Last week I had a beautiful reminder of one of the most important aspects of healing, in particular for men. I attended a fundraiser luncheon for the Little Warriors Be Brave Ranch. The Little Warriors is an organization that creates spaces (https://littlewarriors.ca/be-brave-ranch/) and programs for children who are victims of childhood sexual abuse. Their mission is truly inspiring. I was honoured to be able to attend with hundreds of other supporters. This was their 10th annual luncheon and a real milestone.
I forget how much I enjoy getting out and networking with others in this kind of community environment. I had been invited by a friend who had been trying to get me to join her for a few years, and the timing never worked out. The sense of community in an environment like that is quite remarkable. This a stark reminder of what we have all missed these last few years with COVID removing so many of our in-person events.
As human beings, we are hard-wired for connection. I work primarily with men and can see the effects of profound loneliness that many men feel, yet few are willing to admit. Most of us won’t admit it to ourselves, let alone those around us. I was intrigued to see this year’s keynote speaker, Paul Young. Paul is a New York Times Best Selling author of “The Shack.” more interestingly, he is a man who was willing to share his own journey of childhood abuse.
Paul shared a lot of nuggets of wisdom in his speech. He is a fabulous storyteller, and I can always tell an author by the wonderful turns of phrases they use to describe events, locations and people in their stories. Paul did not disappoint in this regard.
At one point, he shared a story about a shameful act that he had done and how coming clean meant admitting to his family and friends what had happened. He told the story of sharing what he had done with his father-in-law. I will not do it justice, but how he phrased the scene painted a colourful image. “When I told him what happened, I watched his heart break, seep out his eyes and roll down his cheek. No judgement, just love.” Again I am paraphrasing, Paul was more eloquent than that. It was a powerful moment in the story.
He told stories of shame and guilt and the difference between the two. “Shame is ‘I am something bad,’ and guilt is ‘I have done something bad.’” He talked about forgiveness and he talked about healing and love. He talked about the lies he had hidden behind and how to heal himself and his relationships, he had to become a ‘truthteller.’
There were many powerful takeaways from his presentation. The one that stood out the most to me was his simple statement, “The unrevealed remains unhealed.” In the context of men and masculinity, truer words have not been spoken. As a man, I know that I feel an inordinate amount of pressure to “be strong.” And while I think that “being strong” is a virtuous pursuit, I also believe that most define strength incorrectly. You can see 15 minutes of my thoughts on this in my TEDx “Redefining Badass: The Way Men Think About Strong is Wrong.”
Many view strength as ‘sucking it up,’ burying or avoiding much of what we actually feel. We think vulnerability is weakness and wear many masks to avoid showing what is happening inside us. We armour up, wrap ourselves in material pursuits and addictions, and carve away some of the deepest parts of ourselves lest we be judged ‘unmanly.’ We talk of courage as if it is all about pushing through and ignoring our trauma. Real courage is about having the strength to drop the armour, put down the masks and stand in front of that mirror raw, naked and fully revealed.

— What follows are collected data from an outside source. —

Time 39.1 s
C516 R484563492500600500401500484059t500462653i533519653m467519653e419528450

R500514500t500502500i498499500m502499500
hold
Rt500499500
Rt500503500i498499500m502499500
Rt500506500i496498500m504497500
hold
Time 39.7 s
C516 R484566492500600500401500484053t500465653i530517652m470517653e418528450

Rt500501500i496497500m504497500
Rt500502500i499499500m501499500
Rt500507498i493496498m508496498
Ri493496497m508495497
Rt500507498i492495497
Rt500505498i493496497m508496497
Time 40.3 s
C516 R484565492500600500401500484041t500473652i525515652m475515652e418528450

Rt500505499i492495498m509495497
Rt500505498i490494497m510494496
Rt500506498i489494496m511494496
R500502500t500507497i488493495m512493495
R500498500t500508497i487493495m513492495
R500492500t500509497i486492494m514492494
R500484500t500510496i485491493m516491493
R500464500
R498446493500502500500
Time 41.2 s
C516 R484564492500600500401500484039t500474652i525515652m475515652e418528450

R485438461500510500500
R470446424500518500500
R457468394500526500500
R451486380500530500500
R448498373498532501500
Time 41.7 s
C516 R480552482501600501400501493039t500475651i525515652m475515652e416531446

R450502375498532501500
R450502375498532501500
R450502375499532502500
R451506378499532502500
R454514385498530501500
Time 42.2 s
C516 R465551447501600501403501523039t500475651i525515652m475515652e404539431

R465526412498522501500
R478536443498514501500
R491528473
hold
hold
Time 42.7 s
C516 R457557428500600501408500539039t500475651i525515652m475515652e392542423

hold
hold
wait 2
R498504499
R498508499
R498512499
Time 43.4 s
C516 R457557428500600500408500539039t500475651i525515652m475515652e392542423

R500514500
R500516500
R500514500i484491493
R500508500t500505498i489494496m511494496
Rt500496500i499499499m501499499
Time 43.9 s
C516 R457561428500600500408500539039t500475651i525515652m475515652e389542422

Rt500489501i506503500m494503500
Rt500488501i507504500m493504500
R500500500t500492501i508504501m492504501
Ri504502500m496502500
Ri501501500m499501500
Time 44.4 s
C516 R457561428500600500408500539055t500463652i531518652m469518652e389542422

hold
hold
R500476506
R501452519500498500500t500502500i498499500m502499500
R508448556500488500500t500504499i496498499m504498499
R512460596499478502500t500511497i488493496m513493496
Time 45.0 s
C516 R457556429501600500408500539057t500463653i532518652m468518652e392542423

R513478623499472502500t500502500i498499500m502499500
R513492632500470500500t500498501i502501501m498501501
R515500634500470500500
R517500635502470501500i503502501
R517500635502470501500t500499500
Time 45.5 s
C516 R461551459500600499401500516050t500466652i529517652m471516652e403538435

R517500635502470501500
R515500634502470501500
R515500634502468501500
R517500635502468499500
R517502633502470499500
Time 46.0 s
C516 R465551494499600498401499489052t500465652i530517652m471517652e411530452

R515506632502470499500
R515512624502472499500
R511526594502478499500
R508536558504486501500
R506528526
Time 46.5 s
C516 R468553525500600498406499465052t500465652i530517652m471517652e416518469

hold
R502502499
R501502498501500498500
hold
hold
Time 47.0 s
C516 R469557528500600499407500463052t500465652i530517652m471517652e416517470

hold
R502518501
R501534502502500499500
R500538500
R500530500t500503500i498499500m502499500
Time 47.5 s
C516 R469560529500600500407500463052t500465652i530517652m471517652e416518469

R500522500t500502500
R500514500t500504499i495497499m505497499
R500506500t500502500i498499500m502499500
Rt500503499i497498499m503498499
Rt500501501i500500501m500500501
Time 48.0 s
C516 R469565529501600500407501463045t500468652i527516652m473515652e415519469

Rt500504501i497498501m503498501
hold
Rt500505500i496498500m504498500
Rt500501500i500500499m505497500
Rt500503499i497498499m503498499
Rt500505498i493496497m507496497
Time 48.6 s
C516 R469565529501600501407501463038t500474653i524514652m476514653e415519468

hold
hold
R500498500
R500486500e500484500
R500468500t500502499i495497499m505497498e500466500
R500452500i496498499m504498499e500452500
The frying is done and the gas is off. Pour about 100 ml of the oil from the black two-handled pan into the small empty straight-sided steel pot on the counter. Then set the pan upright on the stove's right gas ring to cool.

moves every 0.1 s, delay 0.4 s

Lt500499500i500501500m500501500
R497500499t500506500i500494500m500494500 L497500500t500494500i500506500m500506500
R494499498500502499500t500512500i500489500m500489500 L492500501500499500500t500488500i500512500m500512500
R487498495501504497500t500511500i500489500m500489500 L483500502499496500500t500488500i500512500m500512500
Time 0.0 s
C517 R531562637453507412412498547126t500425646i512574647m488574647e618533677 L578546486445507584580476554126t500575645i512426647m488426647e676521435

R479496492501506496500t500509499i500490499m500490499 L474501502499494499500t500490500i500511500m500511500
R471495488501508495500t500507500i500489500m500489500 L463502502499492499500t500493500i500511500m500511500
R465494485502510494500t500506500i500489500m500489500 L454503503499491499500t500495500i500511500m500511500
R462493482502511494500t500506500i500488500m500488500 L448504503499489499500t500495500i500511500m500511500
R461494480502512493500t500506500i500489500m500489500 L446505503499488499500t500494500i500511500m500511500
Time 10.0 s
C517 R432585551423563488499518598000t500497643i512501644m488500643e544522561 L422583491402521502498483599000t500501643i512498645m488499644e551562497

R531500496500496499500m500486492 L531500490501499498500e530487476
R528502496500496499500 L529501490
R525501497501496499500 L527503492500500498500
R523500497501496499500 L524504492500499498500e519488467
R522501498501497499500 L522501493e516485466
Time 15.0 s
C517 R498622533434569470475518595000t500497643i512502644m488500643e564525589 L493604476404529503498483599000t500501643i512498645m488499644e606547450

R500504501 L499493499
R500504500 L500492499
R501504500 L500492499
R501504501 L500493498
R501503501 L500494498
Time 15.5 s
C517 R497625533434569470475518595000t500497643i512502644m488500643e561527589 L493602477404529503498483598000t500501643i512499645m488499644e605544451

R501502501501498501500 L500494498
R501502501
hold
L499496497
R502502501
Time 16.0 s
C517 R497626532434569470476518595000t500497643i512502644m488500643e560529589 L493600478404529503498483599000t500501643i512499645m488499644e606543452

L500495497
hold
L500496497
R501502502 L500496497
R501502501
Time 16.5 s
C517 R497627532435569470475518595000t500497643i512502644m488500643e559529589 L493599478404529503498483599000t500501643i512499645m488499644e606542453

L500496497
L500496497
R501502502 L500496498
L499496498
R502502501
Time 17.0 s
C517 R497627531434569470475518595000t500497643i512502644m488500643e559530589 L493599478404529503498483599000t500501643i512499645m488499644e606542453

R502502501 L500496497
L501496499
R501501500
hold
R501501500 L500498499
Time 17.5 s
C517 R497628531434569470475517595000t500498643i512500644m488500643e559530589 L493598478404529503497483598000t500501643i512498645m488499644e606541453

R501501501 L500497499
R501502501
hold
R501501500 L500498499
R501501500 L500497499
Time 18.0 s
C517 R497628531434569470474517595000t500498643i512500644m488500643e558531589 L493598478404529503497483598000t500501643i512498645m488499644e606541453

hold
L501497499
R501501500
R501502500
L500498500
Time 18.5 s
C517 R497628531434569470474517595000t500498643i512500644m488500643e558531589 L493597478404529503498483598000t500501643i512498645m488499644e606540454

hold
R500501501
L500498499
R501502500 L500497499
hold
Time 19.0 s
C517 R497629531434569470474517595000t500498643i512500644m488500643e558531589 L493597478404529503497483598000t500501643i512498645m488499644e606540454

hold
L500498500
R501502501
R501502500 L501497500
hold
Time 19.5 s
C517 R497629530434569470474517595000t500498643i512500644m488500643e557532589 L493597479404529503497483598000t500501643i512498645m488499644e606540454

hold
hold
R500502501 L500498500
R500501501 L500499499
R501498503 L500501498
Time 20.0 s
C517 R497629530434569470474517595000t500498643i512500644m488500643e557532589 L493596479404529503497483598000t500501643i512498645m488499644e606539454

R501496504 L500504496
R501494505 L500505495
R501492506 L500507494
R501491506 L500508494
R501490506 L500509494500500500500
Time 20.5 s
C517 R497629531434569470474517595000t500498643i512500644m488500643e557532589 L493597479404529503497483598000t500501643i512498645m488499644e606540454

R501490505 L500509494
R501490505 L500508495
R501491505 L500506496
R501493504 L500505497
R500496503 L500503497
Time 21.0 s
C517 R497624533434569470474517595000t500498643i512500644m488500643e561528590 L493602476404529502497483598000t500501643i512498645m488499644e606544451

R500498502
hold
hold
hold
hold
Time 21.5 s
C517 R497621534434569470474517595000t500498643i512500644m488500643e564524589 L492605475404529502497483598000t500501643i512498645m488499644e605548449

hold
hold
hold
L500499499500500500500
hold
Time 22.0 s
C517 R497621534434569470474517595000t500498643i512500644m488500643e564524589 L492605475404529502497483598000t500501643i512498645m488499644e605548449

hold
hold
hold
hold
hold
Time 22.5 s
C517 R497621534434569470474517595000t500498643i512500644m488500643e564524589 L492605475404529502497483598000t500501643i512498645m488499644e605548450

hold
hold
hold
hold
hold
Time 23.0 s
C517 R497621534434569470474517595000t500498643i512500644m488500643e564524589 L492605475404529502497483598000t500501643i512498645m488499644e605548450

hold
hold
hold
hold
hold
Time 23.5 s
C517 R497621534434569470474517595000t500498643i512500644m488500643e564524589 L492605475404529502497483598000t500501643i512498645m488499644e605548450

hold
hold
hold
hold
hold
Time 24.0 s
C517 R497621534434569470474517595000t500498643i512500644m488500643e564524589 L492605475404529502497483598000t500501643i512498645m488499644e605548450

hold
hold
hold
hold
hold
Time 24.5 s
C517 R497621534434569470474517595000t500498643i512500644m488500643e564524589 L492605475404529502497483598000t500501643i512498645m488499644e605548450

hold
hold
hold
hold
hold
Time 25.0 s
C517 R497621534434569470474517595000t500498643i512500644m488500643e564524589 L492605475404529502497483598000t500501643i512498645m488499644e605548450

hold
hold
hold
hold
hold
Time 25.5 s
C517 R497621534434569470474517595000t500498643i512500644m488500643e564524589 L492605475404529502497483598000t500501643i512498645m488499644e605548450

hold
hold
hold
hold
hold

Our scars define us, they make us who we are. They are not something that needs to be covered up or ignored. They are to be explored, accepted and integrated into our whole self. “What remains unrevealed remains unhealed.” One of my favourite quotes by Eckert Tolle is, “With awareness, there comes choice. And so you are able to say: “I allow this moment to be as it is.” And then, suddenly, where before there was irritation, there is now a sense of aliveness and peace. And out of that comes right action.”
When we bury our true selves and hide our scars, we do so to the outside world and ourselves. And when we hide from ourselves, there is no chance for change.